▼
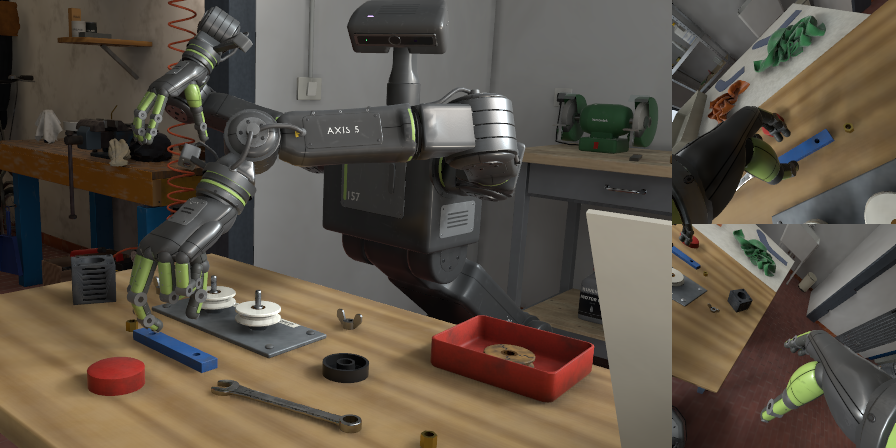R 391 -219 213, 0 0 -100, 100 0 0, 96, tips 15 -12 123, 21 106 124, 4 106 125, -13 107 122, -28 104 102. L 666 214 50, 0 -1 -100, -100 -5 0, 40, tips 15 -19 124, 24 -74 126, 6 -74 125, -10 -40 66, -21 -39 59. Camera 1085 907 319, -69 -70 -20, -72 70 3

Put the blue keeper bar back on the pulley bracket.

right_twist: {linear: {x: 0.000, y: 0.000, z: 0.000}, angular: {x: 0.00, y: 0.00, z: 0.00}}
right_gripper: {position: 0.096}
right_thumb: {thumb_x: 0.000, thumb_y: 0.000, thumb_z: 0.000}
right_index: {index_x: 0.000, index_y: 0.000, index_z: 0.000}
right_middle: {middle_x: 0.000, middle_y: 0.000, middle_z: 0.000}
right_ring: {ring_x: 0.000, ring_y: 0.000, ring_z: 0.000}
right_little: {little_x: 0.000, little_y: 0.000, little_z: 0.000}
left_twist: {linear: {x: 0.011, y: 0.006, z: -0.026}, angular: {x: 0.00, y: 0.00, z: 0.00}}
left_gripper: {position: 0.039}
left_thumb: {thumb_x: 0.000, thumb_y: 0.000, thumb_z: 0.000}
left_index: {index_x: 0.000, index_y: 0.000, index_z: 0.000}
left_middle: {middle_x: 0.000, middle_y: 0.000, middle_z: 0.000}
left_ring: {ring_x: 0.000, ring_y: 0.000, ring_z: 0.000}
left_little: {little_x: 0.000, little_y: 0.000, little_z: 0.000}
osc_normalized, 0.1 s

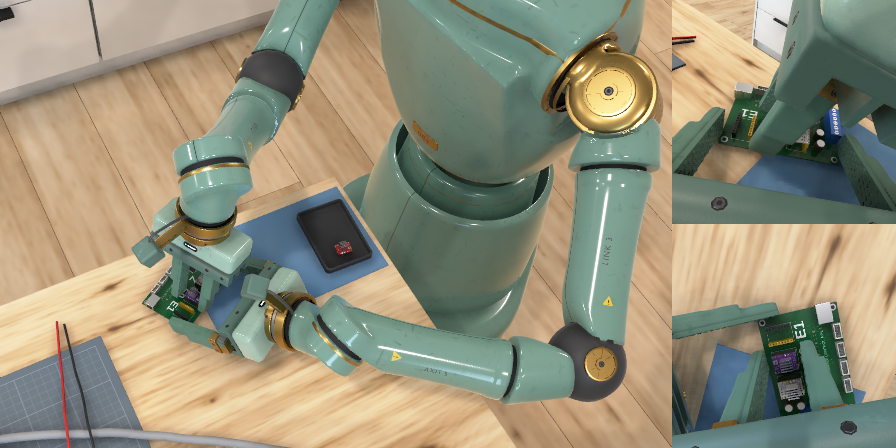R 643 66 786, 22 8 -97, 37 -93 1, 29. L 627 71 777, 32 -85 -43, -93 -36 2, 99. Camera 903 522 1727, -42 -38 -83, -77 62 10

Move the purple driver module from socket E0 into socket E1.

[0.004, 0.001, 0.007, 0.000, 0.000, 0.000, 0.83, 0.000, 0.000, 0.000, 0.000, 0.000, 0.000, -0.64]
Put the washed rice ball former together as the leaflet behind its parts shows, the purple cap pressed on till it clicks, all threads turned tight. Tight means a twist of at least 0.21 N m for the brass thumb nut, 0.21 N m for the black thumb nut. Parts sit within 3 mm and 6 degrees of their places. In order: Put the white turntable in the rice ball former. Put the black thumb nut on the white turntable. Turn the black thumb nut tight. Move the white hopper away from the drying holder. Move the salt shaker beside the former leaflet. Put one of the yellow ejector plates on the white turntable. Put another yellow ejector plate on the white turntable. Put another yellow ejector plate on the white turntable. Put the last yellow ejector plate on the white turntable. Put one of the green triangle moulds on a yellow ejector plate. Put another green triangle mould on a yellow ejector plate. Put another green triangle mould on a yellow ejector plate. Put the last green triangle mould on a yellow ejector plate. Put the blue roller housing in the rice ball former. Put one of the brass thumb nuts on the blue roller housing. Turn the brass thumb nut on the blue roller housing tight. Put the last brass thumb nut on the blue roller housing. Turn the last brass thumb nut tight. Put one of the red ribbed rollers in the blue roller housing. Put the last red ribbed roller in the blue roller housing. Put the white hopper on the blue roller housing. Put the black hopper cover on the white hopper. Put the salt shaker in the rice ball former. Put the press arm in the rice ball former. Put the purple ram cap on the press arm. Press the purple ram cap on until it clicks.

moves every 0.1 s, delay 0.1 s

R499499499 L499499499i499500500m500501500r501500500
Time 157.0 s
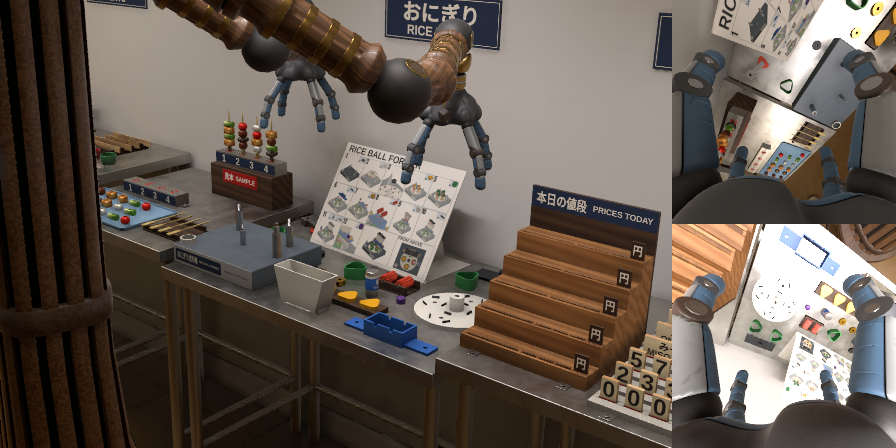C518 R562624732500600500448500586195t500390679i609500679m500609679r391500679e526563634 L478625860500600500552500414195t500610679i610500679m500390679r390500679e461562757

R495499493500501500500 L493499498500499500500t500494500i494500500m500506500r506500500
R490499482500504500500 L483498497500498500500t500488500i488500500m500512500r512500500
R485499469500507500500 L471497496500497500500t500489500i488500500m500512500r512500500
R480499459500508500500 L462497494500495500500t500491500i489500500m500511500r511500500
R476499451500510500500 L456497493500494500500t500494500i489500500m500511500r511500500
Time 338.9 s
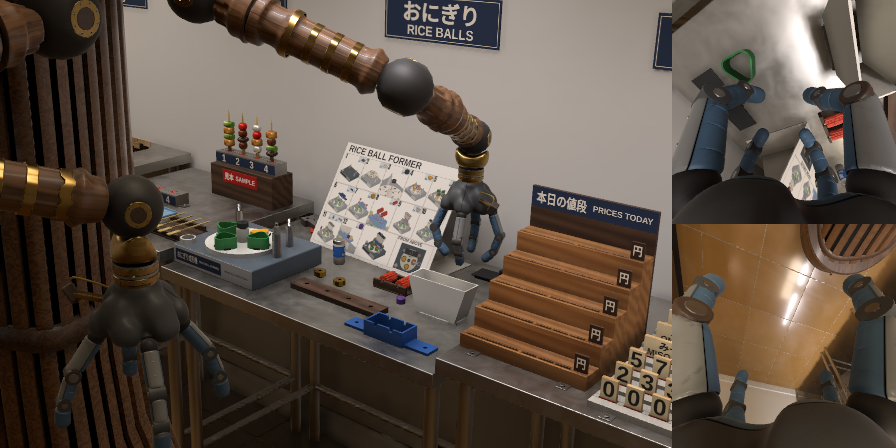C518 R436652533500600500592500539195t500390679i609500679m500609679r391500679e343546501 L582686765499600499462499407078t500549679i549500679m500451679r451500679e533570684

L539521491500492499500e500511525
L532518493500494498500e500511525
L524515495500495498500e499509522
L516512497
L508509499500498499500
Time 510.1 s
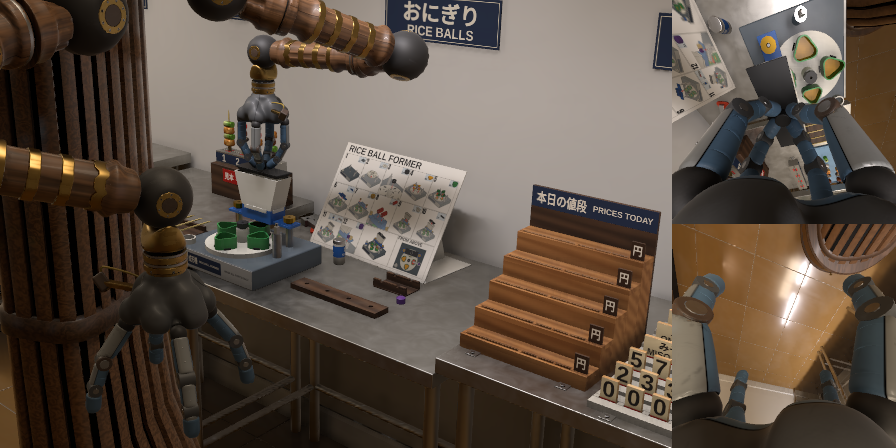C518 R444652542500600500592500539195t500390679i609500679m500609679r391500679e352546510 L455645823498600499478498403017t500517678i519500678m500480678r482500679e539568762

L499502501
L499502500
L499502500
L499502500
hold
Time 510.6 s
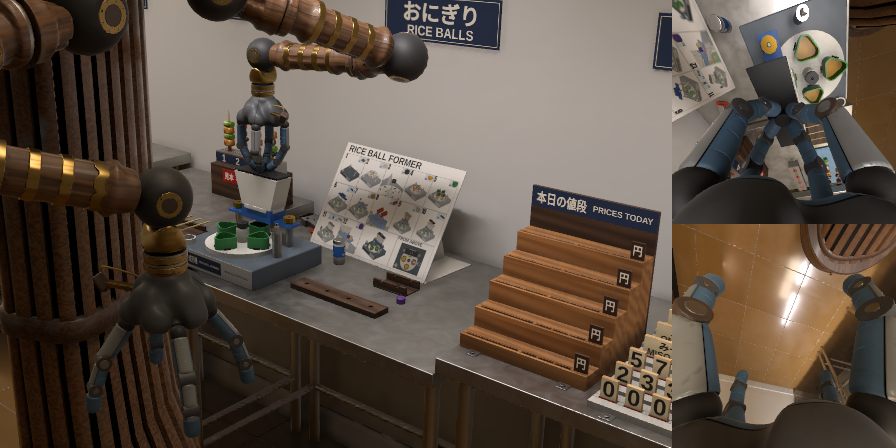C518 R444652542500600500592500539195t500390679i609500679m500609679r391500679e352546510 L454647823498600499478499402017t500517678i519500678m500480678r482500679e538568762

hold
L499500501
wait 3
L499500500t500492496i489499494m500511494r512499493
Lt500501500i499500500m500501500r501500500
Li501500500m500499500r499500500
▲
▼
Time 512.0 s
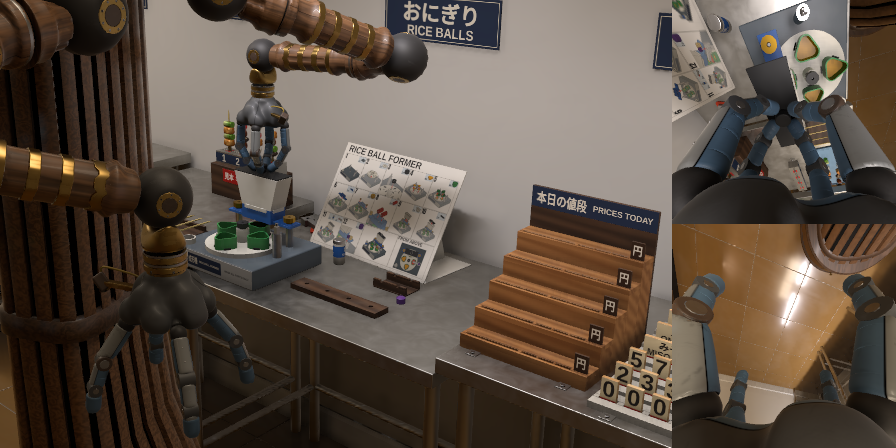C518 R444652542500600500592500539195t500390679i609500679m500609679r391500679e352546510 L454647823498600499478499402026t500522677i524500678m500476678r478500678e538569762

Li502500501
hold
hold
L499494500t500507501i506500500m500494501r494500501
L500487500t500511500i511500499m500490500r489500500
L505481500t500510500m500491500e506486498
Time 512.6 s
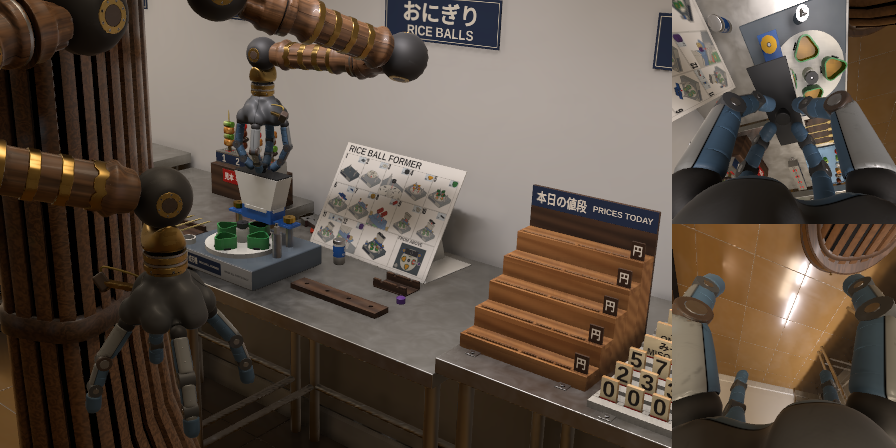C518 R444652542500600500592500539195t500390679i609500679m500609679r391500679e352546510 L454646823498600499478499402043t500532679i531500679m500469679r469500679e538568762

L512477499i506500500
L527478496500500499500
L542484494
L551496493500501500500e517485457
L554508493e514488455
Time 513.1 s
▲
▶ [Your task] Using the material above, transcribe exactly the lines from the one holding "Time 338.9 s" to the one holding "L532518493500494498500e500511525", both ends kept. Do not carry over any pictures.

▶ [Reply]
Time 338.9 s
C518 R436652533500600500592500539195t500390679i609500679m500609679r391500679e343546501 L582686765499600499462499407078t500549679i549500679m500451679r451500679e533570684

L539521491500492499500e500511525
L532518493500494498500e500511525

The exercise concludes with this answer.